Whitaker, who leads Google’s open research team and co-founder of the AI ​​Now Institute at New York University, was told that she had to “abandon [her] work on AI ethics and the AI ​​Now Institute” to stay with Google mail message. She received words from this demotion after Google announced it would cancel an A.I. ethics board.

So far, Google’s work organization has not taken the form of forming an official union, probably partly because the company has been relatively allowed to allow employees to critically criticize and question Google’s external and internal practices. But despite the fact that Google employees are not unions, according to the National Employment Laws, they are still protected against retaliation when several employees address their employer regarding working conditions. Protesting against an environment that supports sexual harassment can be a protected activity, which means that the two may have a legal claim, according to Steve Smith, communications director of the California Labor Federation.
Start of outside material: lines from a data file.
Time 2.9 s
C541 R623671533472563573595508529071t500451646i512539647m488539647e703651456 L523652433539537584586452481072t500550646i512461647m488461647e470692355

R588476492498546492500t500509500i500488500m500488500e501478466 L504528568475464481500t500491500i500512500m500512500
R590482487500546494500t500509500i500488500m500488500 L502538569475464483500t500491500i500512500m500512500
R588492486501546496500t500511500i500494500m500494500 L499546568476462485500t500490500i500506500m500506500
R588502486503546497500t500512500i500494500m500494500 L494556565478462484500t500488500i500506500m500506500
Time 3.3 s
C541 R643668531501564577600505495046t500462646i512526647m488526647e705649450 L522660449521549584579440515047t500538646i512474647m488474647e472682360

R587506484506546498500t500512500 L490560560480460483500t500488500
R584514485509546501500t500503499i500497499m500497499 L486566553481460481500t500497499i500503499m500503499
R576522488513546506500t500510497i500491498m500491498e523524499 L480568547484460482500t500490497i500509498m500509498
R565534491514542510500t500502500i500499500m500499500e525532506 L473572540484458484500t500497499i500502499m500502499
The efforts of the employees so far have not gone unnoticed. The day after the November delivery, Google agreed to end the mandate of forced arbitration in cases of alleged sexual harassment or abuse. That change did not apply to entrepreneurs, but which accounts for about half of Google’s workforce. In December, organizers of the exhibition sent a letter to Sundar Pichai, Google’s CEO, arguing that the company’s massive entrepreneurial staff deserves better salaries and benefits. Earlier this month, Google announced that it would require companies providing their entrepreneurial staff to provide certain benefits such as paid sick days, paid parental leave, study grants, and medical care. In addition, entrepreneurial companies, which also include cleaning and food officials, must also pay those who work on Google at least $ 15 an hour.